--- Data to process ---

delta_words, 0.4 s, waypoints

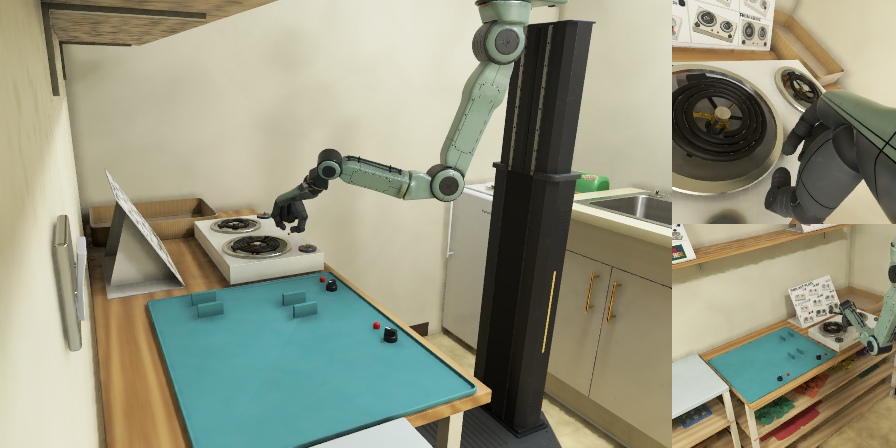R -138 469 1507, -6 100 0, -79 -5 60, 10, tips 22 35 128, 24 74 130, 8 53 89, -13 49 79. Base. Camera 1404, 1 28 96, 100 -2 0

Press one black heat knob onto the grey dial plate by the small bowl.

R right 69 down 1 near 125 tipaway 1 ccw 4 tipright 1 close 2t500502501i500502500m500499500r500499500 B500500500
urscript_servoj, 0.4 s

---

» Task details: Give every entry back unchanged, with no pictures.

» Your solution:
delta_words, 0.4 s, waypoints

R -138 469 1507, -6 100 0, -79 -5 60, 10, tips 22 35 128, 24 74 130, 8 53 89, -13 49 79. Base. Camera 1404, 1 28 96, 100 -2 0

Press one black heat knob onto the grey dial plate by the small bowl.

R right 69 down 1 near 125 tipaway 1 ccw 4 tipright 1 close 2t500502501i500502500m500499500r500499500 B500500500
urscript_servoj, 0.4 s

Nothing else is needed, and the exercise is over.